Are you really prepared?
-  Is your Will up to date? You don't need a will that's prepared by base legal to "be 
   legal;" my parents' had a computer generated "Best Buy" will which was witnessed  
   and notarized per Florida state law ... it cleared through probate in only two days.
-  Our family had the "talk" two years before the accident; we knew to fly the bodies back 
   to Kentucky, they wanted to be cremated versus buried, the desired funeral home and 
   all their wishes.
-  Do you know where a copy of the will and important papers are for your family?
-  Do they have a listing of all of their bills, accounts, investments, etc.? We couldn't get 
   in their home computer because it was password protected.
-  Recommend you have "contingents" listed on your life insurance policies ... most 
   people just put their spouse; in our case, it delayed the payout of one of the polices 
   and it could have led to a court case for payment.
-  Does your family have a safety deposit box, at which bank, do you have access, where  
   is the key?
-  If you have a death in your family or a change of status in your marriage, you need to 
   immediately review your DD Form 93, your insurance beneficiaries and your will!

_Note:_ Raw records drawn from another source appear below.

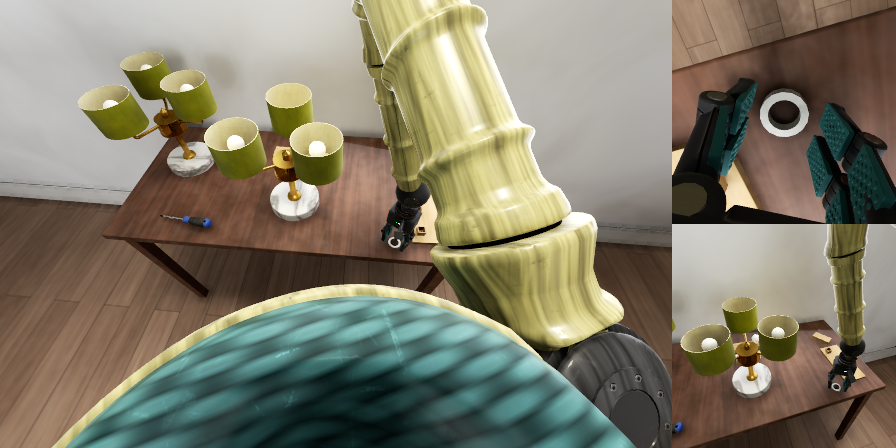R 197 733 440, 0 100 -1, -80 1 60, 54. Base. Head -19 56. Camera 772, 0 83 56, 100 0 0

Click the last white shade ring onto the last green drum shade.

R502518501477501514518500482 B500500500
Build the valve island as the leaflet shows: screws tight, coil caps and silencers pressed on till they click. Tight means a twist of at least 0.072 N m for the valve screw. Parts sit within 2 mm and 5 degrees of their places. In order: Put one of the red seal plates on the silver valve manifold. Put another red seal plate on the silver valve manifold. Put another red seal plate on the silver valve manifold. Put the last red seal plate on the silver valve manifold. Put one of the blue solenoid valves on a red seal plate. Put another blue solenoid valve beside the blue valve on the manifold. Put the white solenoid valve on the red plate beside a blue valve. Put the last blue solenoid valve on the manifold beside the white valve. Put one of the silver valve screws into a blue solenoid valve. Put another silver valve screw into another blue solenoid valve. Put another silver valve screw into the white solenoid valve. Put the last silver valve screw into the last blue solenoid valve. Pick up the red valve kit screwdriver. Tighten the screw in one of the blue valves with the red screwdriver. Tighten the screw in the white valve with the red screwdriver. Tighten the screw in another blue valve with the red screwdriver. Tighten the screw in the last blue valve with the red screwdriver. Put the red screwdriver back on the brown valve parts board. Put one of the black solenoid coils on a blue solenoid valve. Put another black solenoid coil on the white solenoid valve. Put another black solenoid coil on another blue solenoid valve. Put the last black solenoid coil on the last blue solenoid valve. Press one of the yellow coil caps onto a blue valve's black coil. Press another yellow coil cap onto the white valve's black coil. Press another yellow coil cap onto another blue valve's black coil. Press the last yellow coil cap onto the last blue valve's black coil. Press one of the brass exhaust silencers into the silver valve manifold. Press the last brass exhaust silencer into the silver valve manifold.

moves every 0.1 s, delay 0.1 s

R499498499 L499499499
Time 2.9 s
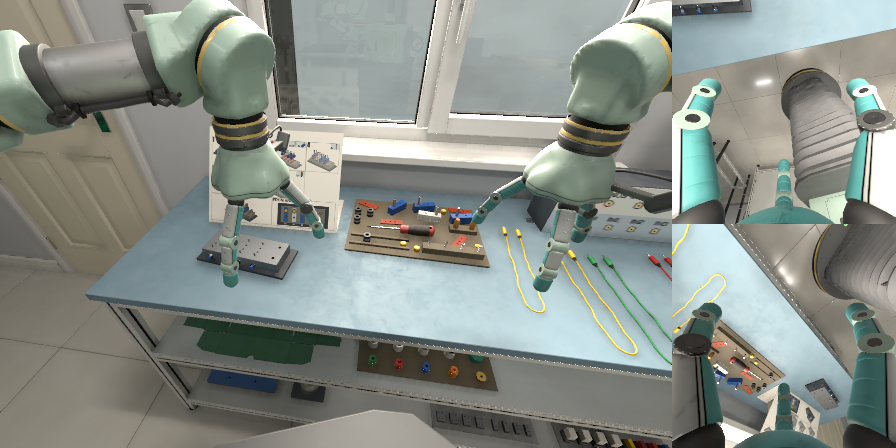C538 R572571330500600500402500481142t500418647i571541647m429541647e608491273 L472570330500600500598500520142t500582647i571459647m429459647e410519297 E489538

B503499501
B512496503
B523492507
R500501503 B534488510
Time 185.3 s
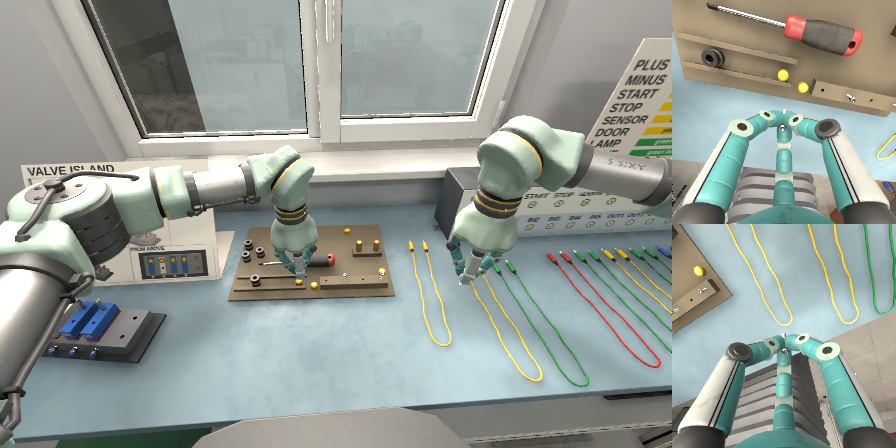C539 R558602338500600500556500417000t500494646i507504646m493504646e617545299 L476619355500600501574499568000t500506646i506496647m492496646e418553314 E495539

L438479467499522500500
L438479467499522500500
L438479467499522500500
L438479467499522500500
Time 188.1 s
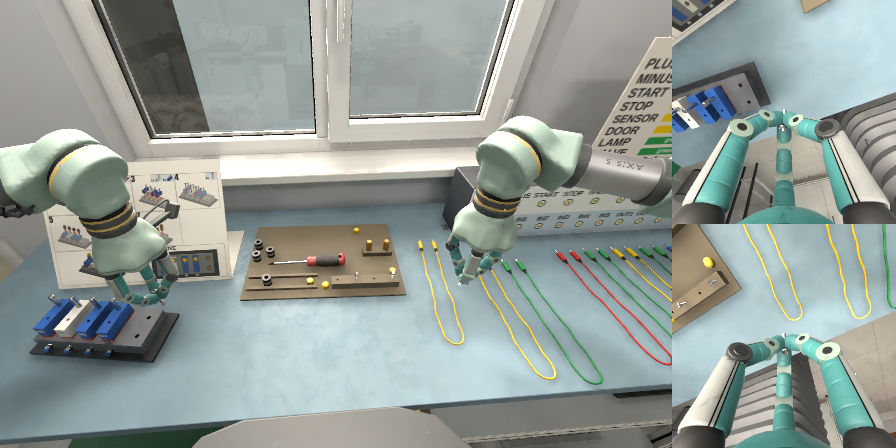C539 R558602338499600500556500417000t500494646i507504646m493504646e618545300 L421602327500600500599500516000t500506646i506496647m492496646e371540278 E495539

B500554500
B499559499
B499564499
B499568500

The bottom line is if you choose to drink and drive, it's a personal decision and the real "deterrent" shouldn't be that the Air Force will hold you to a higher standard. It should be when you're under the influence, you run the risk of misjudging a situation which may require an instant decision or reaction. If impaired, that could result in you taking the life of or maiming an innocent victim. 

No matter what, we all need to truly have our personal affairs in order. I beg you to talk to your family and have that discussion ... it will help the heart if the time ever comes. And by the way, in case you were wondering, the drunk driver lived, jumped bail and is now listed on Florida's Most Wanted web site.